Re: 6.12-rc1: Lockdep regression bissected (virtio-net/console/scheduler)

From: Pavel Begunkov
Date: Wed Oct 09 2024 - 12:07:15 EST


On 10/8/24 16:18, John Ogness wrote:
On 2024-10-04, Petr Mladek <pmladek@xxxxxxxx> wrote:
On Fri 2024-10-04 02:08:52, Breno Leitao wrote:
=====================================================
WARNING: HARDIRQ-safe -> HARDIRQ-unsafe lock order detected
6.12.0-rc1-kbuilder-virtme-00033-gd4ac164bde7a #50 Not tainted
-----------------------------------------------------
swapper/0/1 [HC0[0]:SC0[0]:HE0:SE1] is trying to acquire:
ff1100010a260518 (_xmit_ETHER#2){+.-.}-{2:2}, at: virtnet_poll_tx (./include/linux/netdevice.h:4361 drivers/net/virtio_net.c:2969)

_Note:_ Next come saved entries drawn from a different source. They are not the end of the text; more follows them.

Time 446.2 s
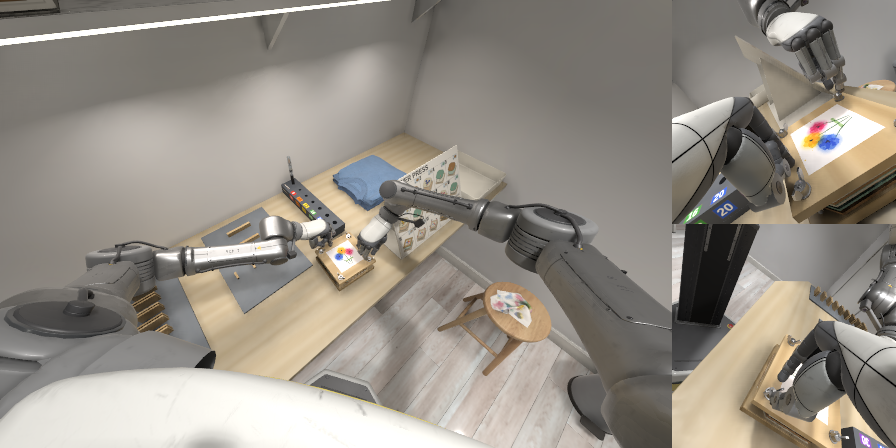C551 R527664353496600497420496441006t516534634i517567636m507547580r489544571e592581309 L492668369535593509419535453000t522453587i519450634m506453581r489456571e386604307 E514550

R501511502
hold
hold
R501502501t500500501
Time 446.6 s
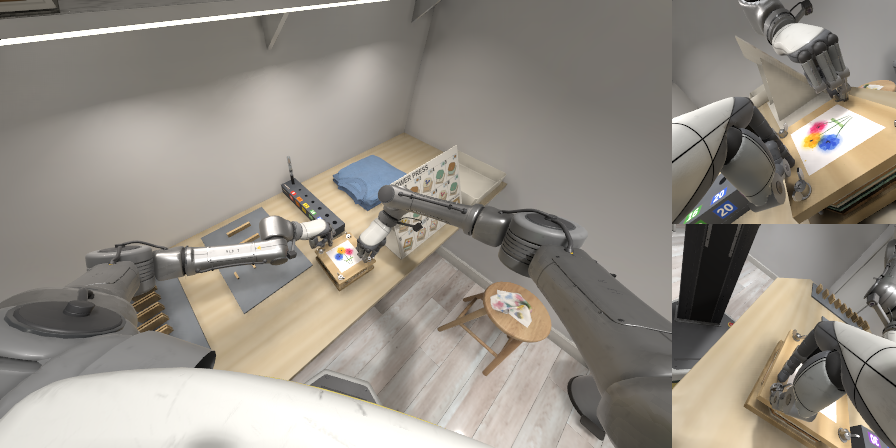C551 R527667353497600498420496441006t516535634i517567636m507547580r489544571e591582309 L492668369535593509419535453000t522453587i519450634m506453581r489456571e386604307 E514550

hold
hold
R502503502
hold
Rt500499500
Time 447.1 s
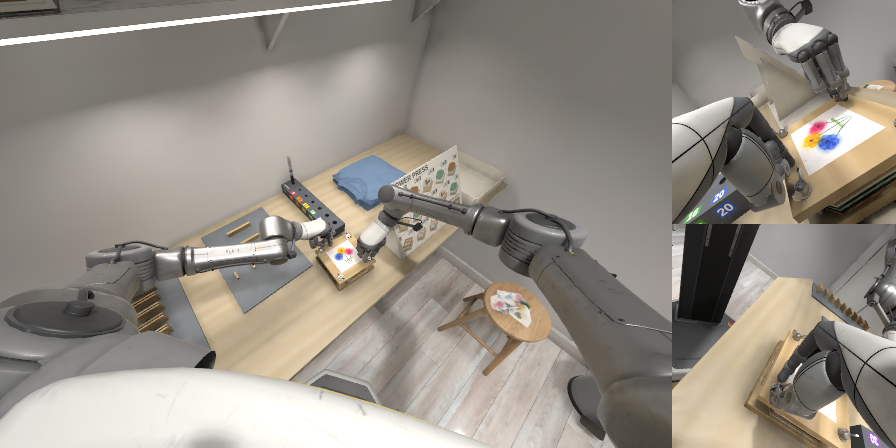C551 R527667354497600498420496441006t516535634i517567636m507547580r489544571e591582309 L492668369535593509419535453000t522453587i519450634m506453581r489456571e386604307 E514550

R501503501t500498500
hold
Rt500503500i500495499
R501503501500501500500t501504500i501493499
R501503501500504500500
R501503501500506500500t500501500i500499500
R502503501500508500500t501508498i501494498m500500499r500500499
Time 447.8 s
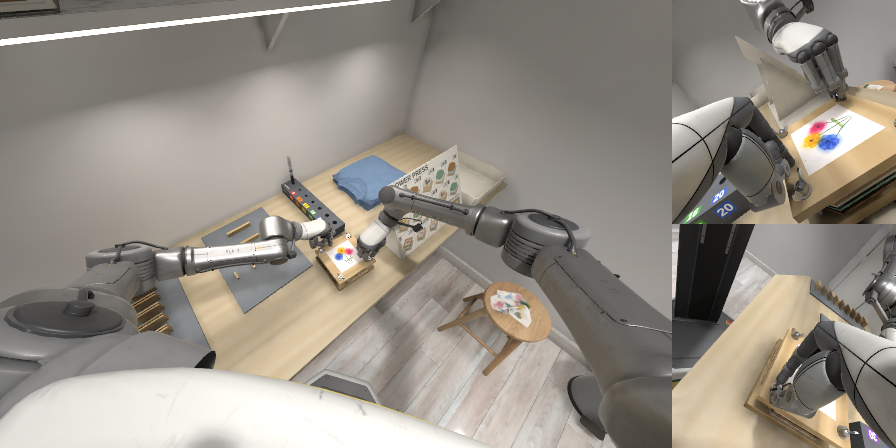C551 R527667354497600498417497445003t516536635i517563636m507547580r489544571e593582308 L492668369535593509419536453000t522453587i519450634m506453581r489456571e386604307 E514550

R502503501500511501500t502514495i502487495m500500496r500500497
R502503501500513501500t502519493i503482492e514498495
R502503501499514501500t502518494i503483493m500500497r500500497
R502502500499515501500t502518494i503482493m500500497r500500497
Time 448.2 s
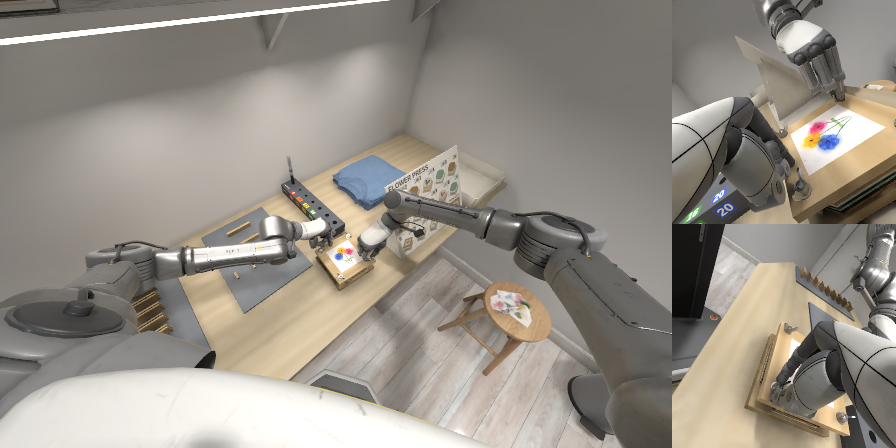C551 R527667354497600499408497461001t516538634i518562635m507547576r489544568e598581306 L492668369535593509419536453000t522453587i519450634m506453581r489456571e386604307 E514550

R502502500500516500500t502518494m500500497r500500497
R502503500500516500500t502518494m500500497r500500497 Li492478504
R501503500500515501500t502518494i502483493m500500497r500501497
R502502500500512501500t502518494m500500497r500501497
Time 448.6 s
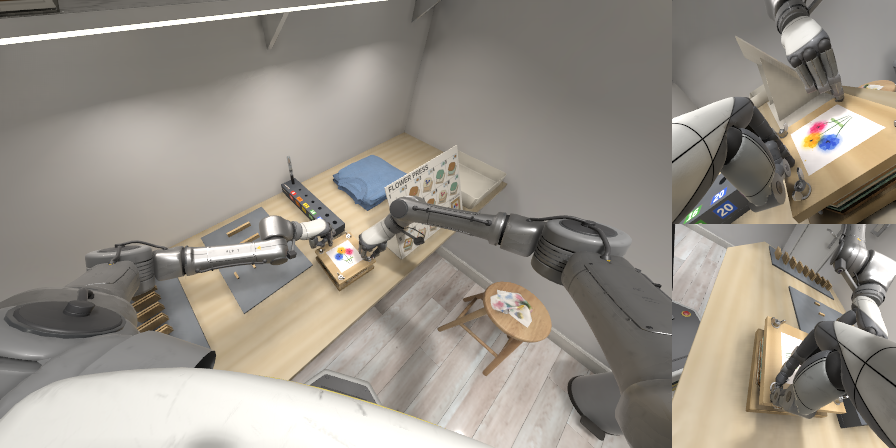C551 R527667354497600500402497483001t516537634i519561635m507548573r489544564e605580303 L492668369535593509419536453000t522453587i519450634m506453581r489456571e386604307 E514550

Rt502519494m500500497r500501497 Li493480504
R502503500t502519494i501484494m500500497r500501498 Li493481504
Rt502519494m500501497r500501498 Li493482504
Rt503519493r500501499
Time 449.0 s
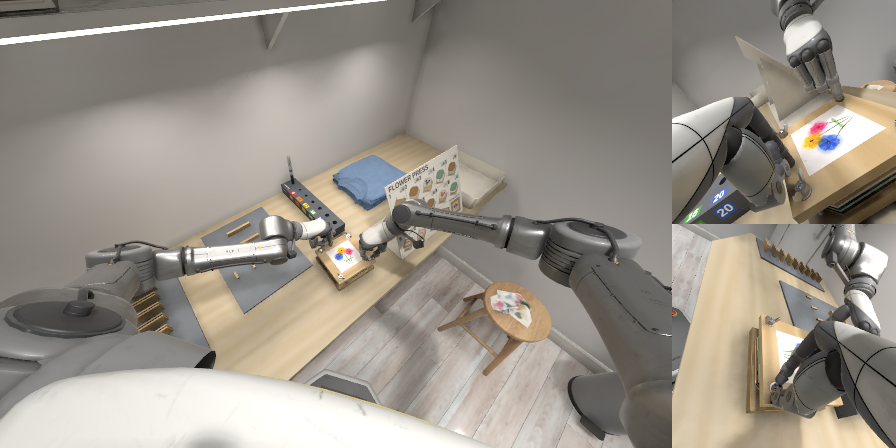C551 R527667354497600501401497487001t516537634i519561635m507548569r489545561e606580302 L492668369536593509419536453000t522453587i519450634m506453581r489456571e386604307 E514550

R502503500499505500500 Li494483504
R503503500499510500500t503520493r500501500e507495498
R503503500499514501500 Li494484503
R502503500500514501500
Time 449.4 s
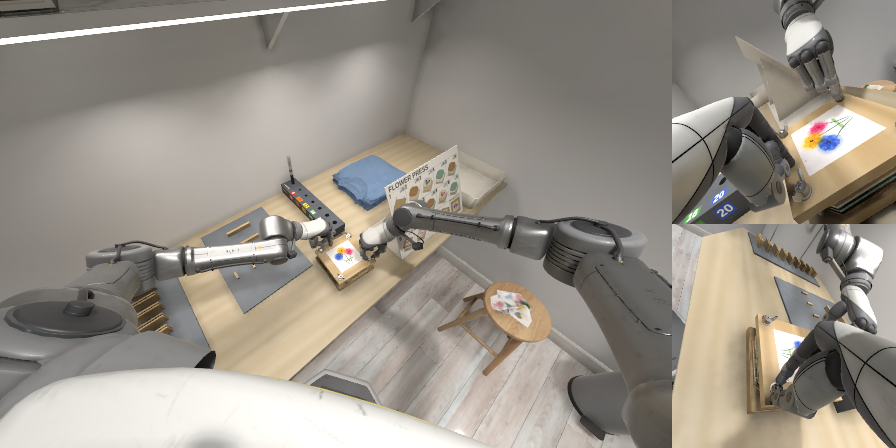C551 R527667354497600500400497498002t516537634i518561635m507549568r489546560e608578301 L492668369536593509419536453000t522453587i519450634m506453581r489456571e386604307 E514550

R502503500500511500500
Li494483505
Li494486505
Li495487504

and this task is already holding:
ffffffff86f2b5b8 (target_list_lock){....}-{2:2}, at: write_ext_msg (drivers/net/netconsole.c:?)
which would create a new lock dependency:
(target_list_lock){....}-{2:2} -> (_xmit_ETHER#2){+.-.}-{2:2}

but this new dependency connects a HARDIRQ-irq-safe lock:
(console_owner){-...}-{0:0}

...

to a HARDIRQ-irq-unsafe lock:
(_xmit_ETHER#2){+.-.}-{2:2}

...

other info that might help us debug this:

Chain exists of:
console_owner --> target_list_lock --> _xmit_ETHER#2

Possible interrupt unsafe locking scenario:

CPU0 CPU1
---- ----
lock(_xmit_ETHER#2);
local_irq_disable();
lock(console_owner);
lock(target_list_lock);
<Interrupt>
lock(console_owner);

I can trigger this lockdep splat on v6.11 as well.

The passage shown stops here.